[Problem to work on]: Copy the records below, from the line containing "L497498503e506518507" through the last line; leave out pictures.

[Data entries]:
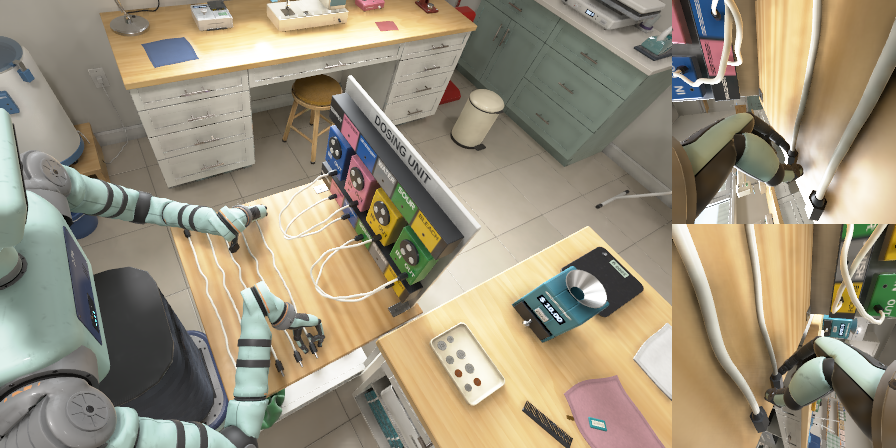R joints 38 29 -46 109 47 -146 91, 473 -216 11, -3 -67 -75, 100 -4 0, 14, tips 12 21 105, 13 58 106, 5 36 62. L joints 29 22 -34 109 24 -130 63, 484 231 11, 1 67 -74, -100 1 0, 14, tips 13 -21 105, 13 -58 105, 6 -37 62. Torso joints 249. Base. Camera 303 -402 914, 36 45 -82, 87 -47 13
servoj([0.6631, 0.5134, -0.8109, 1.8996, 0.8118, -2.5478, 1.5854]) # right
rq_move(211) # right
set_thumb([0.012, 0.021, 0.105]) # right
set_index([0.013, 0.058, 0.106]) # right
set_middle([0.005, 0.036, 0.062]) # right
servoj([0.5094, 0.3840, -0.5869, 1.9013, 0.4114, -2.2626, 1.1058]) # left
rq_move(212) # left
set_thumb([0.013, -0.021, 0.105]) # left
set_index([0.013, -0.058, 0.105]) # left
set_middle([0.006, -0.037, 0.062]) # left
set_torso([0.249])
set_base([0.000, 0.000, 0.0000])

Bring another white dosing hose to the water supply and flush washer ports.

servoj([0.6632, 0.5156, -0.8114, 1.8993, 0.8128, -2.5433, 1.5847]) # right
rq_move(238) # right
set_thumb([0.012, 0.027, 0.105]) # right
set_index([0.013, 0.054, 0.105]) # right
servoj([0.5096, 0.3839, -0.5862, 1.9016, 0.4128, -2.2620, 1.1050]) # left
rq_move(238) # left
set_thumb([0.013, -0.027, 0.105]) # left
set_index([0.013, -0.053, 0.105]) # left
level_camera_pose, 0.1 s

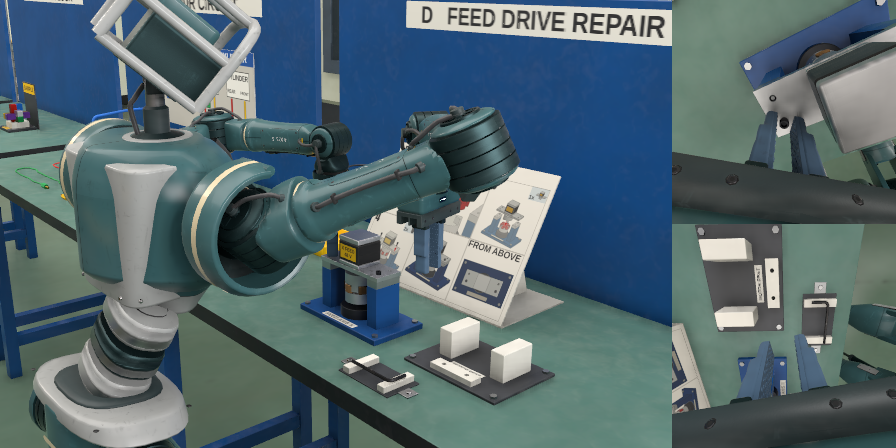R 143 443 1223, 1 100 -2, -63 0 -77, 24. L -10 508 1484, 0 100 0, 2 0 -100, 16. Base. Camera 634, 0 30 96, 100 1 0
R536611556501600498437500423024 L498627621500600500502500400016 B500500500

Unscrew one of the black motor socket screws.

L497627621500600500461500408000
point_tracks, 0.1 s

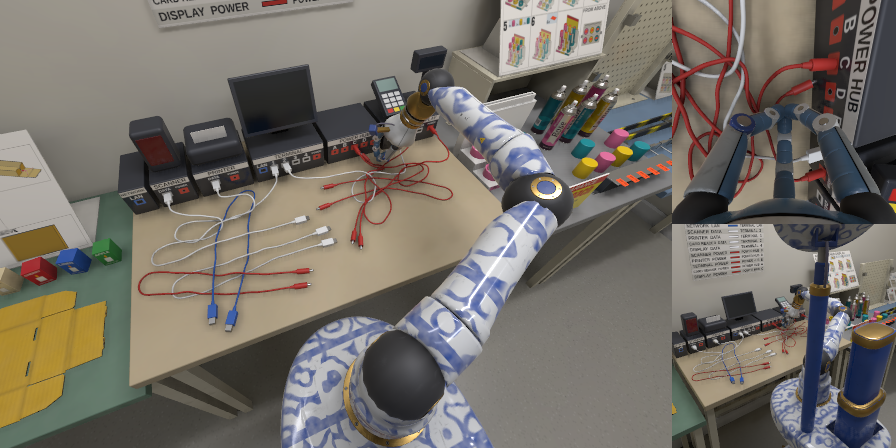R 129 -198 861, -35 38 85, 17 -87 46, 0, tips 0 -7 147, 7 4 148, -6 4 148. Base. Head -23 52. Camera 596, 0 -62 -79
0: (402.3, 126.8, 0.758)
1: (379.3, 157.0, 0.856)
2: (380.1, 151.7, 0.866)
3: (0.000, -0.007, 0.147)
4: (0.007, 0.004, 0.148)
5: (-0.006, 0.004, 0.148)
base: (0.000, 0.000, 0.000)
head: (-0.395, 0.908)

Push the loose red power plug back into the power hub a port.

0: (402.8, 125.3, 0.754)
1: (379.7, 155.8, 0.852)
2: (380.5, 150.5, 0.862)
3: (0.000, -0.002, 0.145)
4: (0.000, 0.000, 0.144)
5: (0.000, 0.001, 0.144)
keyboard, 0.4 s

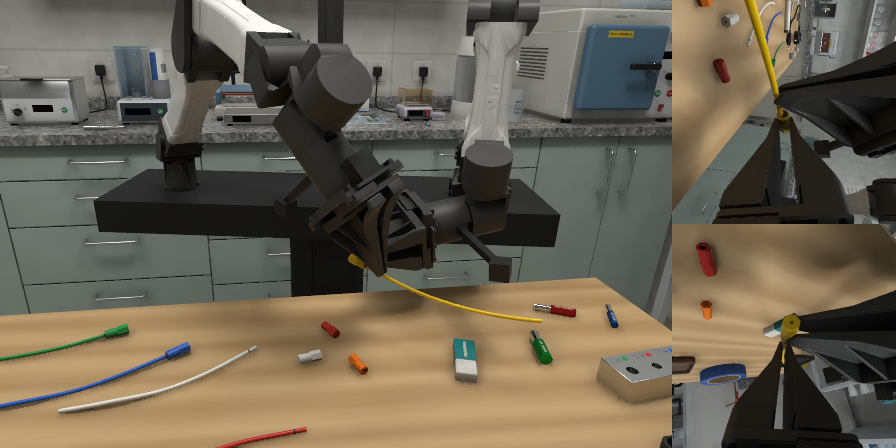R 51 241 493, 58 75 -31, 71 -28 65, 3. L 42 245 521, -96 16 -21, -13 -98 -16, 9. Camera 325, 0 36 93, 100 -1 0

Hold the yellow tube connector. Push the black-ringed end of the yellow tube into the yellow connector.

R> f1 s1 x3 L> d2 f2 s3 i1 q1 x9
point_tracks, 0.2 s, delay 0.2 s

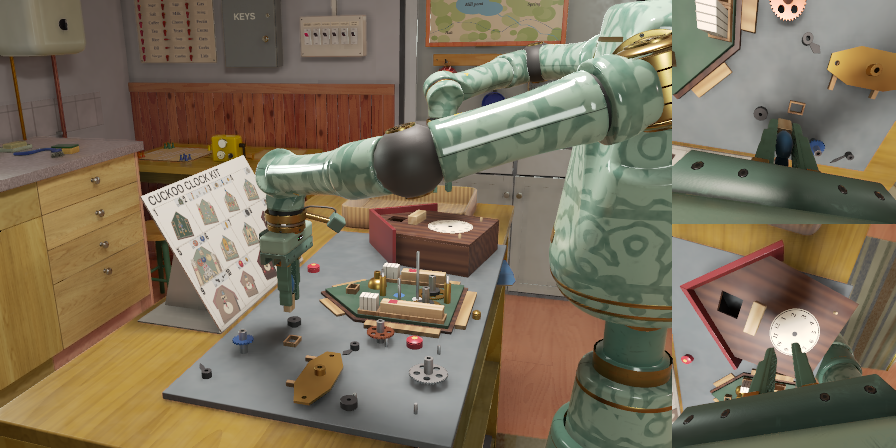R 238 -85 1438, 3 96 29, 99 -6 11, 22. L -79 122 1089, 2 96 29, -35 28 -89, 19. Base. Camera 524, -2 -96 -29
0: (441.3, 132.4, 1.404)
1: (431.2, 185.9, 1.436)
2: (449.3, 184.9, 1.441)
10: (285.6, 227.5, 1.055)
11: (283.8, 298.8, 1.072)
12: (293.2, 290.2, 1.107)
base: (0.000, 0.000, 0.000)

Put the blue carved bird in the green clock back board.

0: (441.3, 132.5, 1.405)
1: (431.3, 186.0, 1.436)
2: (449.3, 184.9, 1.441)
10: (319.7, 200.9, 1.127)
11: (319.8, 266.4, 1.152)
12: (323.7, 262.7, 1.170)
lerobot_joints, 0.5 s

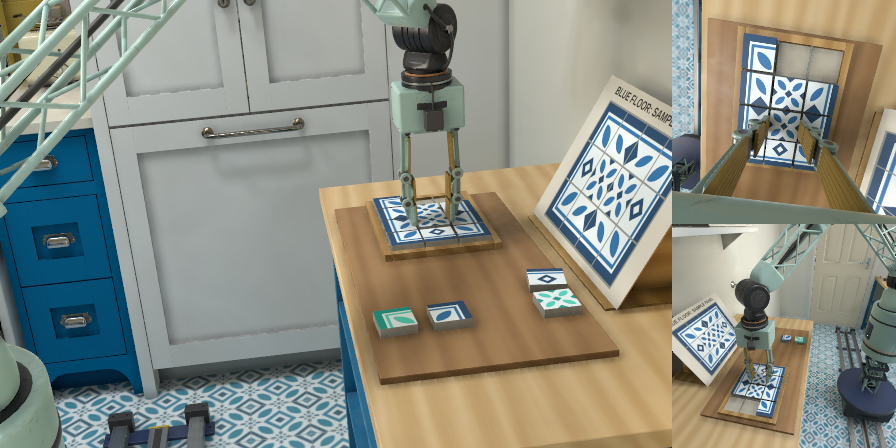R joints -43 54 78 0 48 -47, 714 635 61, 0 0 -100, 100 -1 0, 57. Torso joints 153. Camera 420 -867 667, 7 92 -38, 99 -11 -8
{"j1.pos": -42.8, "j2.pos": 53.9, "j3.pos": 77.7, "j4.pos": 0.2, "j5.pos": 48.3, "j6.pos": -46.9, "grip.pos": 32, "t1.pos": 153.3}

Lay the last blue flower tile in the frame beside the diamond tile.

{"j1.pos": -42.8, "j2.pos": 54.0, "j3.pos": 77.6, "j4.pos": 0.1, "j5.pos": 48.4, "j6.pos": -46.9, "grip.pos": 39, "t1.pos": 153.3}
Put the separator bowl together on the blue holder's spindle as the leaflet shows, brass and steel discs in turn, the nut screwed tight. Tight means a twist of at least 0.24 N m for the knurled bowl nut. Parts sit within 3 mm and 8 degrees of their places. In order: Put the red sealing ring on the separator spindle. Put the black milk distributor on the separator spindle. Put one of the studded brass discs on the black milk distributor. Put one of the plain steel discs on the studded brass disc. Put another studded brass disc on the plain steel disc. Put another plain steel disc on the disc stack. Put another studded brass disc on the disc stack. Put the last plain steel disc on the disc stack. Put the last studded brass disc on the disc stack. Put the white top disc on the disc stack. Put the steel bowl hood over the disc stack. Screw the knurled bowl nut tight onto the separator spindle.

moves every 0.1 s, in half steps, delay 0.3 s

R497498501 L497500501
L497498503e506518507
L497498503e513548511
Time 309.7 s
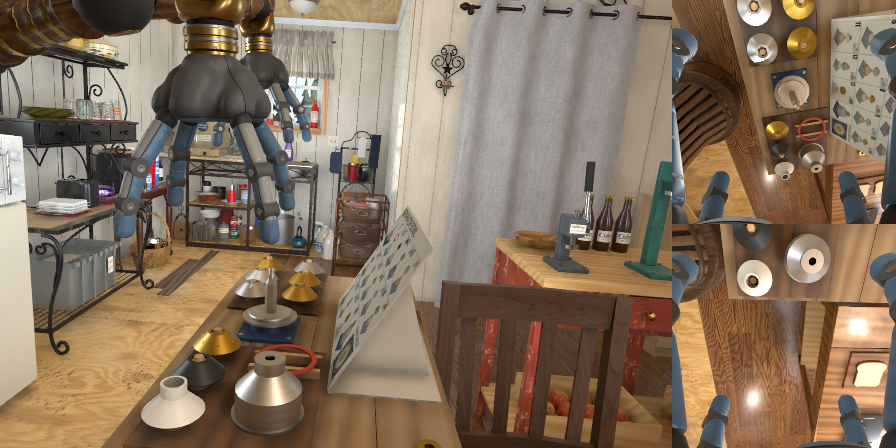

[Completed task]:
L497498503e506518507
L497498503e513548511
Time 309.7 s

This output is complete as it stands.